На этот раз он вошел в комнату, не снимая шинели. Марии Андреевны не оказалось дома. В квартире было тепло и прибрано, как и прежде. На письменном столе лежал портфель сына, а на круглом он заметил швейную машину, прикрытую белым лоскутом. «Вот почему ты денег не требуешь! Портнихой сделалась!» – догадливо улыбнулся он.
Любопытство заставило его приподнять лоскут и посмотреть на работу жены. Крохотные детские распашонки разных цветов, сложенные одна к другой рукавчиками в одну сторону и перекинутые через корпус машины, заставили его отшатнуться. «Что за фокусы!»
Николаю Николаевичу стало жарко. Распахнув шинель, он закурил, а глаза так и не отрывались от недошитого детского белья.
Будто остерегаясь, что распашонки обратятся в преследователей, он поспешно вышел из комнаты, плотно прикрыв за собой дверь. В это время вошла жена.
Мария Андреевна не ждала встречи. Легкий испуг промелькнул на ее лице, но она отвернулась. Пока жена раздевалась и вешала пальто, он, почти столкнувшийся с ней при входе, теперь стоял поодаль и пристально наблюдал. В ее движениях и фигуре он заметил перемену.
Мария Андреевна прошла в комнату, Саянов последовал за ней.
Увидев раскрытую машину, Мария Андреевна вспыхнула от гнева и повернулась к мужу, который стоял в дверях:
– Ты не живешь в этой квартире и оставь ключ!
– Я, Мария Андреевна, еще хозяин этой квартиры, – возразил он мягко.
– Понимаю, – сказала она со вздохом, – но двум хозяйкам здесь все равно не жить!
– Можешь быть совершенно спокойна: вторая хозяйка на эту квартиру не претендует!
Мария Андреевна строго и холодно взглянула на мужа. Ее серьезные зеленоватые глаза сейчас так напоминали Вадика, что Саянову стало не по себе. Он вышел в кухню и снял шинель. Когда он возвращался в комнату, жена накрывала машину.
– Подожди, – он подставил руку, чтобы колпак не опустился. – Что это такое? Для кого?
– Для моего ребенка!
Она произнесла слово «моего» так, что Саянов даже отступил от нее, будто его ударили.
Краской гнева вспыхнуло лицо женщины» презрением сверкнул ее пронизывающий взгляд. Она прошла к дивану и села.
– Подумала ли ты, как будешь жить с двумя детьми? – спросил он.

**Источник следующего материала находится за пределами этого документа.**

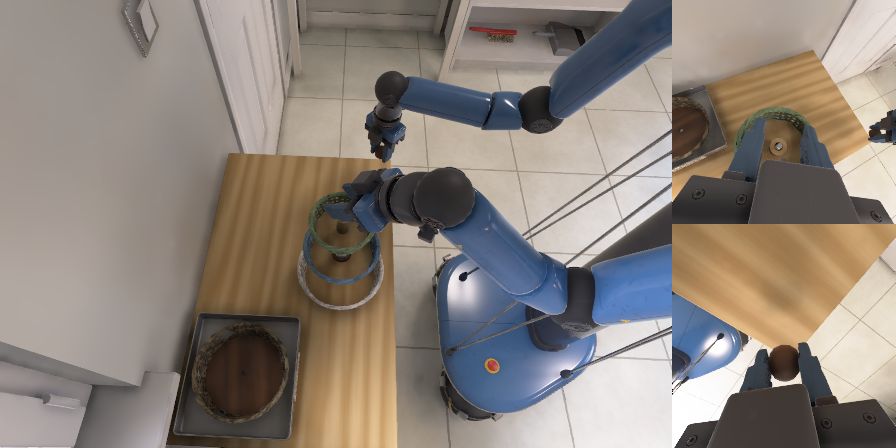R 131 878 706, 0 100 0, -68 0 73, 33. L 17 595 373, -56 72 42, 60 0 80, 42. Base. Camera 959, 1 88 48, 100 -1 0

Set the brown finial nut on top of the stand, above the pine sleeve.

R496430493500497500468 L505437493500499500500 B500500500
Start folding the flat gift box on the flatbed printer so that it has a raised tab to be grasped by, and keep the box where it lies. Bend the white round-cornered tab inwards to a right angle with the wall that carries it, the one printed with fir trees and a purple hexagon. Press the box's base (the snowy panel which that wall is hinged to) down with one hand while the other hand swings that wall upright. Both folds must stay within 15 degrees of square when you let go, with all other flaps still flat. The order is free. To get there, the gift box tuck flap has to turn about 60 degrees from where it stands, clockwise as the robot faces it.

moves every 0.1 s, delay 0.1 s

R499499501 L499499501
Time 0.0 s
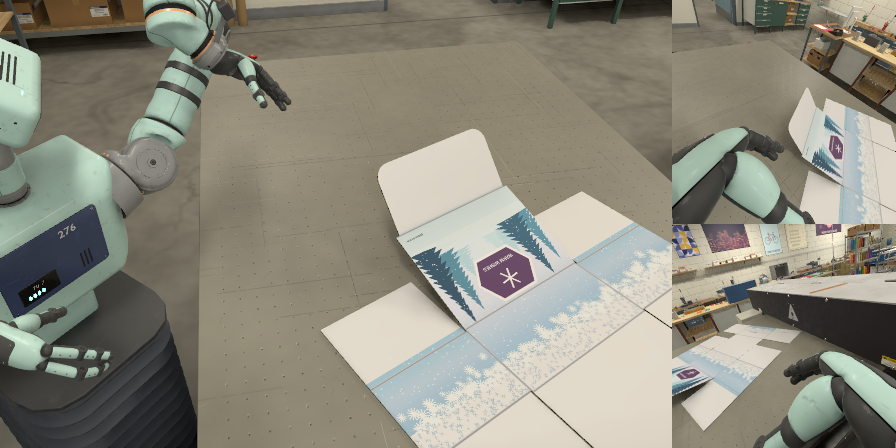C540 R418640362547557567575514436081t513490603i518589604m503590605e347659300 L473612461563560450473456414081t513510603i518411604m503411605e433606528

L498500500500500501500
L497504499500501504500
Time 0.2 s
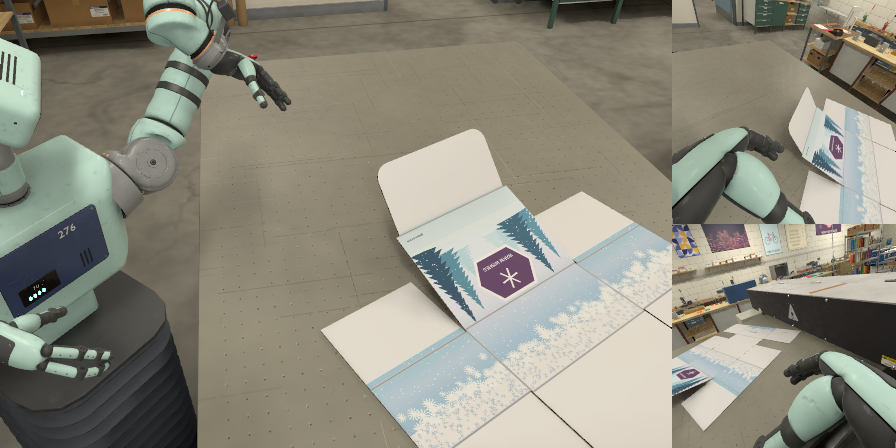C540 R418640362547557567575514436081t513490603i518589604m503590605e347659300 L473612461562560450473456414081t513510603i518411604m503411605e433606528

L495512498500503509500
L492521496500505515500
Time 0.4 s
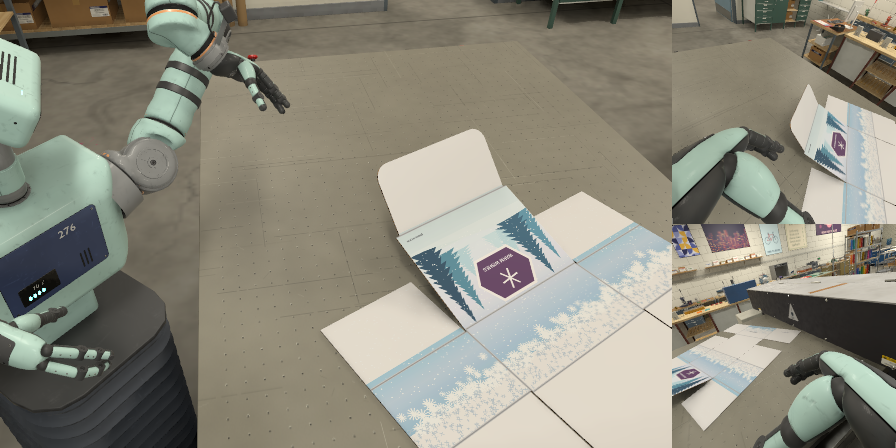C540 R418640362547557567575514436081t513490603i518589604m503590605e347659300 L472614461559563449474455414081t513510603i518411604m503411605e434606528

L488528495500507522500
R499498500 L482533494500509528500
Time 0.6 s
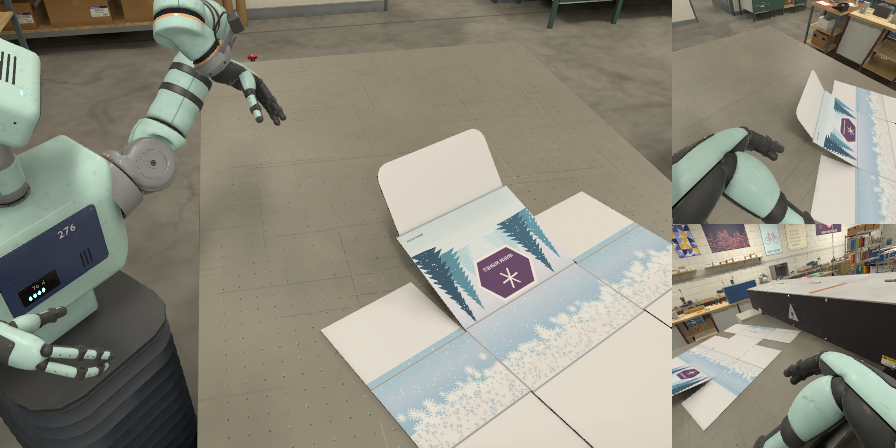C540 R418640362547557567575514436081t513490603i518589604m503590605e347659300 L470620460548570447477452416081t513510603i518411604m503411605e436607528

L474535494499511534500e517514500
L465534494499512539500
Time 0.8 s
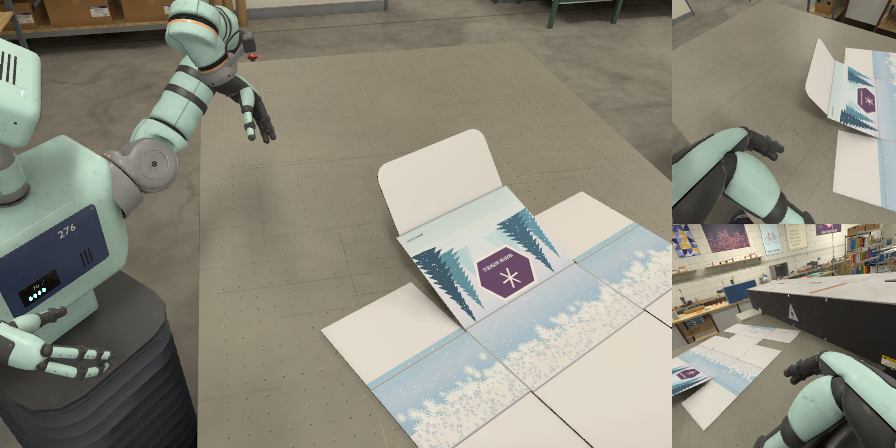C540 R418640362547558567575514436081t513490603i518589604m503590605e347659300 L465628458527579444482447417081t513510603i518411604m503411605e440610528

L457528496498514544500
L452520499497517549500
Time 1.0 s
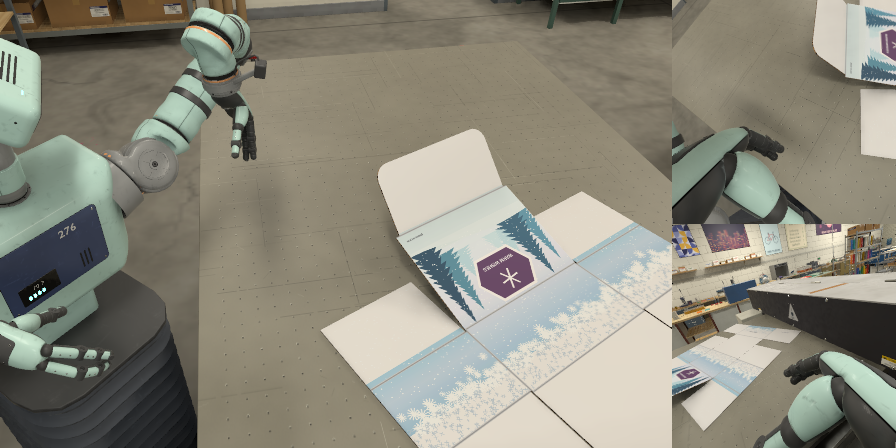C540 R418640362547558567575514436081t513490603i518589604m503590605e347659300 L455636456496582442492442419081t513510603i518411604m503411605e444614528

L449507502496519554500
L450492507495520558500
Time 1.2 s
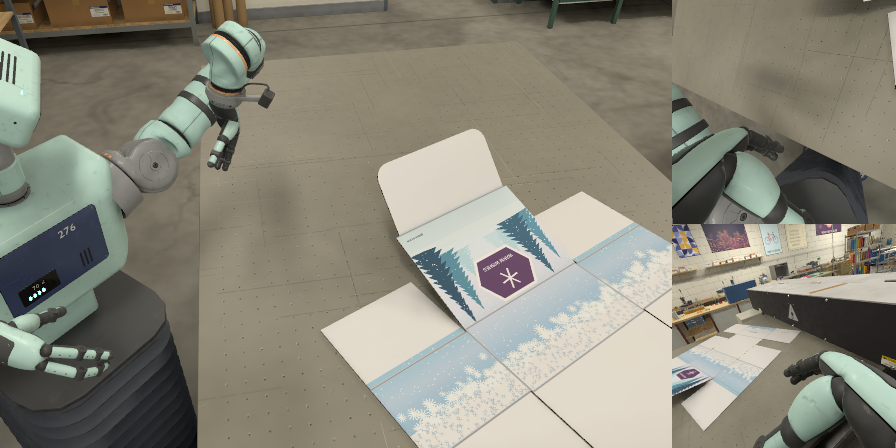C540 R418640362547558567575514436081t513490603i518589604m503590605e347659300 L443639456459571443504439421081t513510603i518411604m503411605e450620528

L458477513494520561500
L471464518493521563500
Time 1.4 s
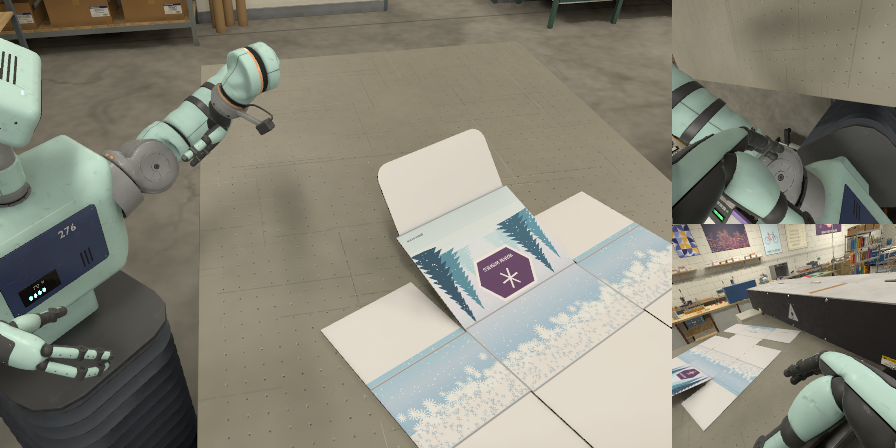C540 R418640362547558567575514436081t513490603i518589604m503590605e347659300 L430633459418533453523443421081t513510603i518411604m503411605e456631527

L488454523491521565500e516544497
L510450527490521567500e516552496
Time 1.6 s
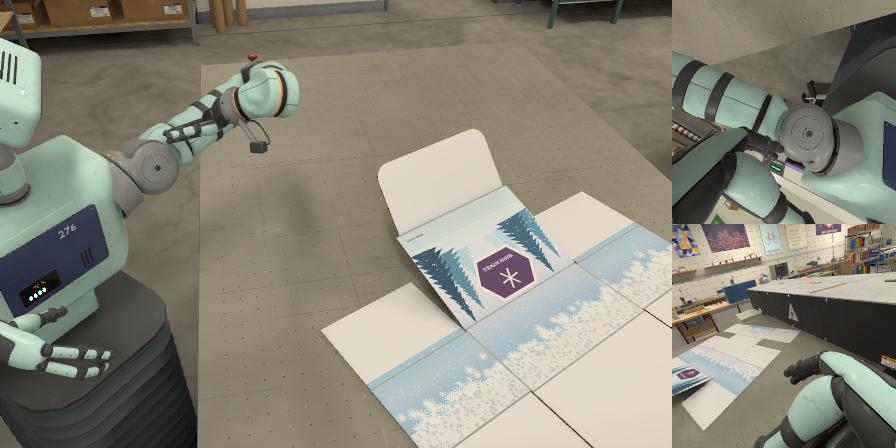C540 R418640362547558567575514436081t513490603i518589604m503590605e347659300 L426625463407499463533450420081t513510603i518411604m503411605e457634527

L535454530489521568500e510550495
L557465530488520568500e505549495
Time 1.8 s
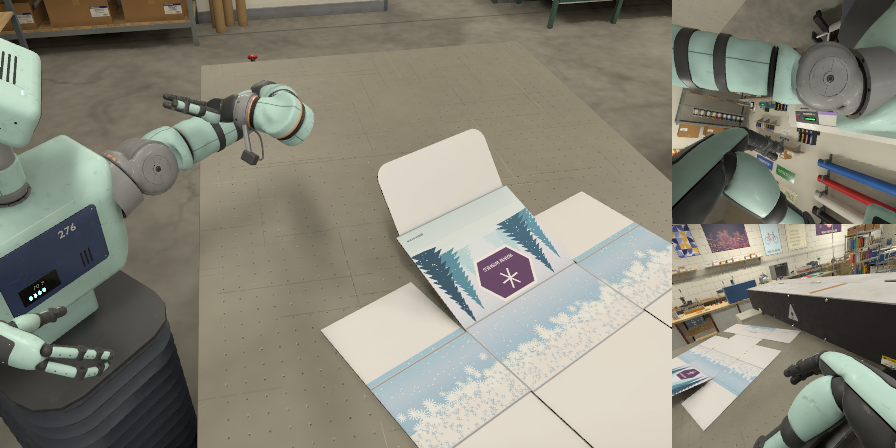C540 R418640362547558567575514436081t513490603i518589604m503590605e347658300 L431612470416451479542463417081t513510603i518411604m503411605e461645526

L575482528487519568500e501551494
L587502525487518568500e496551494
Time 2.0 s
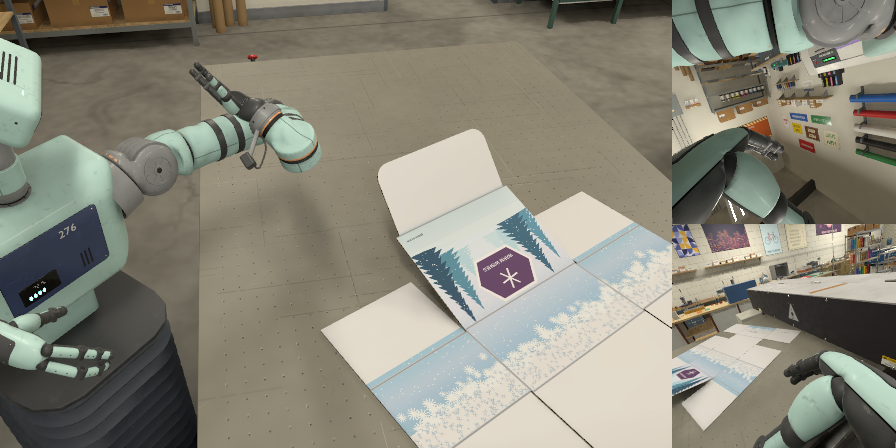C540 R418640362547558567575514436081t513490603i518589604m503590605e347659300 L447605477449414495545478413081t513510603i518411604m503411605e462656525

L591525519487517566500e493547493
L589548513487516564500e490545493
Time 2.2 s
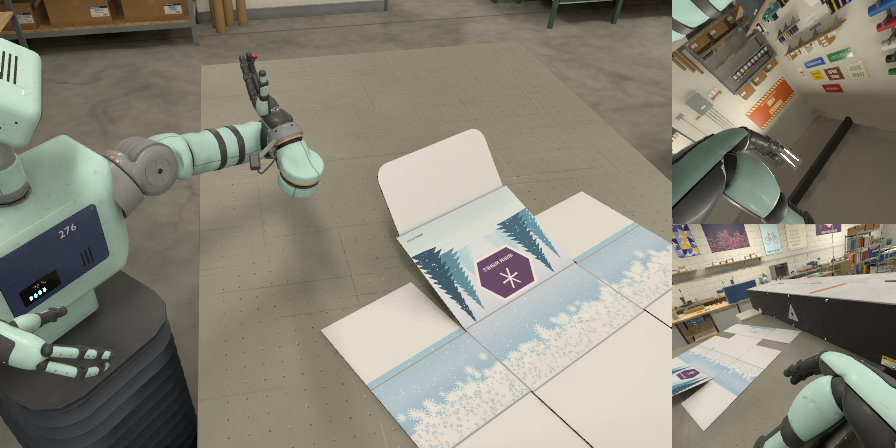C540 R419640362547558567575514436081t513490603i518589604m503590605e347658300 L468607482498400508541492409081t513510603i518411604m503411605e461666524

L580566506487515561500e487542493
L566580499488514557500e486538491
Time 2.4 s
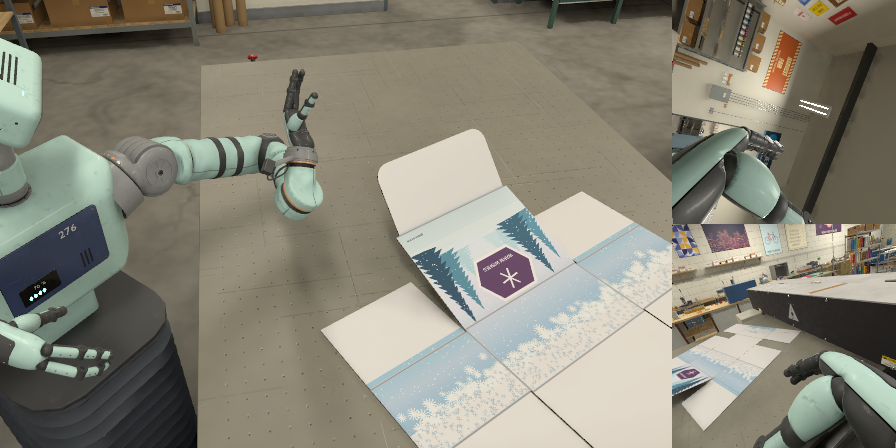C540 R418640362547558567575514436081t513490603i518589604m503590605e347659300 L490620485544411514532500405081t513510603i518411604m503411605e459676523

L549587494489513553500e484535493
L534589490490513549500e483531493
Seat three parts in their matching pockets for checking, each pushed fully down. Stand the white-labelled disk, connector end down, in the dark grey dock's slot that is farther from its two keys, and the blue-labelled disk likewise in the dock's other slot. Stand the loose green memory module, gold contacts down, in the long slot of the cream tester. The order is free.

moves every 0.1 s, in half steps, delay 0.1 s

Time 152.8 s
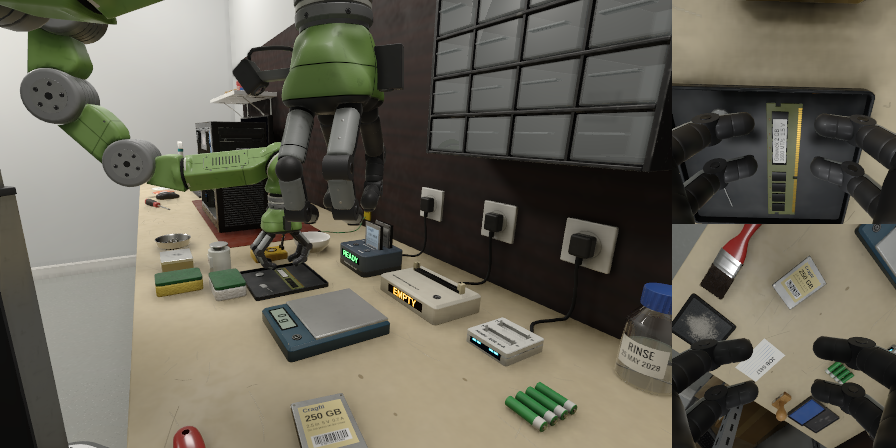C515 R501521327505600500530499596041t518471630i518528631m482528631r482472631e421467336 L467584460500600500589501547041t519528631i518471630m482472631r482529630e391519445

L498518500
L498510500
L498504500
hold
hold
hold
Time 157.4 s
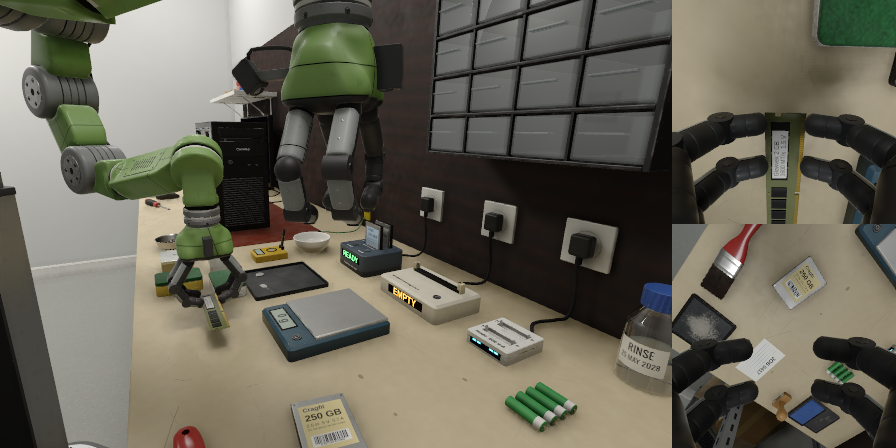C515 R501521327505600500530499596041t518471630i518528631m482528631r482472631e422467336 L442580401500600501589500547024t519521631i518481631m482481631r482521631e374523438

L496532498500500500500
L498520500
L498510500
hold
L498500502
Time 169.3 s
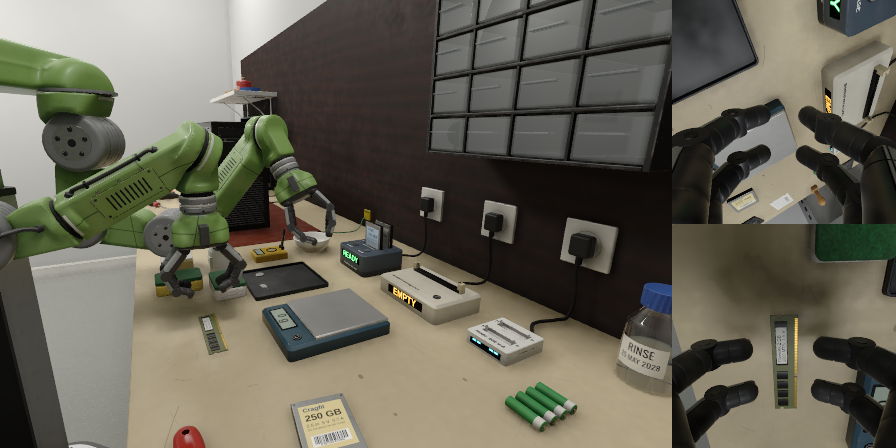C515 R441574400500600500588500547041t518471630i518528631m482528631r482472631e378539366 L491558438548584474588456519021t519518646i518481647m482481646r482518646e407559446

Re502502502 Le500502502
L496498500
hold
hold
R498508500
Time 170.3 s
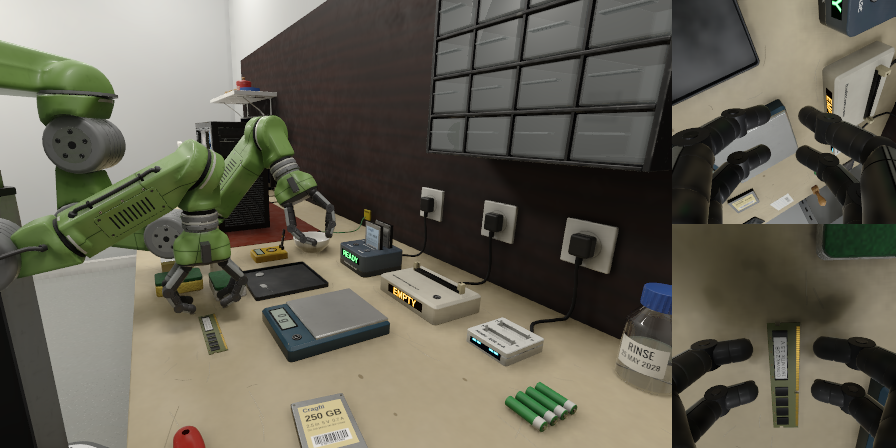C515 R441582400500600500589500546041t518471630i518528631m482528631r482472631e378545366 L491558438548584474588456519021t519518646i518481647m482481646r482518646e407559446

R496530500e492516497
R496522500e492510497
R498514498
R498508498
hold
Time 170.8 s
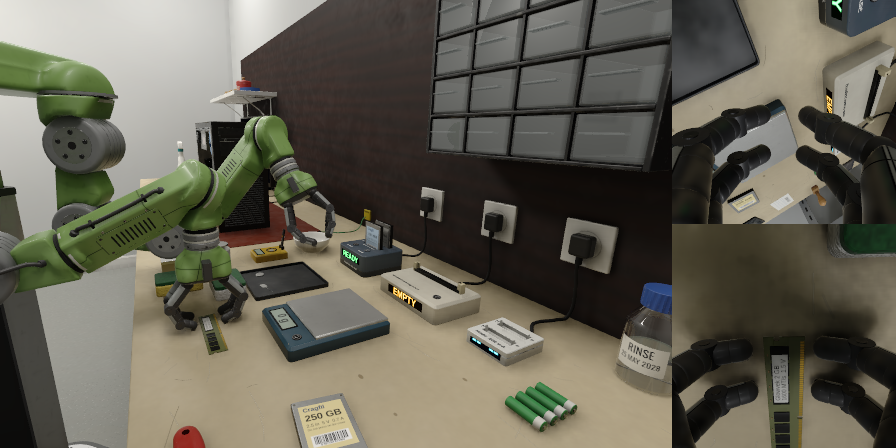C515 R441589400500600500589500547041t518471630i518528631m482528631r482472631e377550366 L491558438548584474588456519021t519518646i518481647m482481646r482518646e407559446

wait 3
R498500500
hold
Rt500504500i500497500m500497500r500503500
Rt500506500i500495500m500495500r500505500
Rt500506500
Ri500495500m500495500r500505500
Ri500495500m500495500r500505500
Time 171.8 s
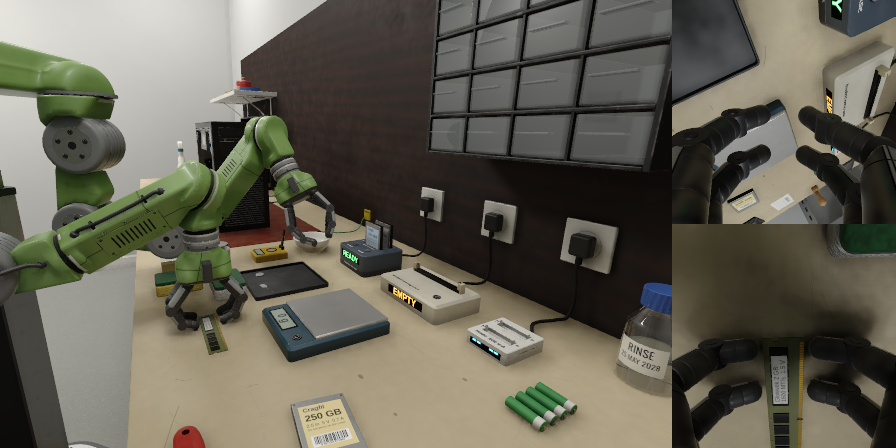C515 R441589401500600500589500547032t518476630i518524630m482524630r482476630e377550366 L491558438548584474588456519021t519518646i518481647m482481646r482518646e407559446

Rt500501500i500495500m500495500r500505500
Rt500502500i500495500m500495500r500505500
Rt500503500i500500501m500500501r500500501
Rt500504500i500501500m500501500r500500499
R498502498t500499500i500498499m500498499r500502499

– Думать об этом мне было некогда, а теперь уже поздно. Но не беспокойся, детьми удерживать тебя я не стану.
– Связать человека по рукам и ногам, и после этого… его не удерживают! Умно придумано, Мария Андреевна!
– Замолчи!
И Саянов затих. Ему хотелось узнать, нет ли каких-нибудь известий о сыне, но теперь, когда он так неосторожно рассердил жену, трудно было перейти к этой теме.
«Дернуло же меня упрекнуть ее в том, в чем она, действительно, не виновата!» – досадовал он.
Не решаясь заговорить с женой, он ходил от окна к окну, курил и ждал, пока пройдет ее гнев.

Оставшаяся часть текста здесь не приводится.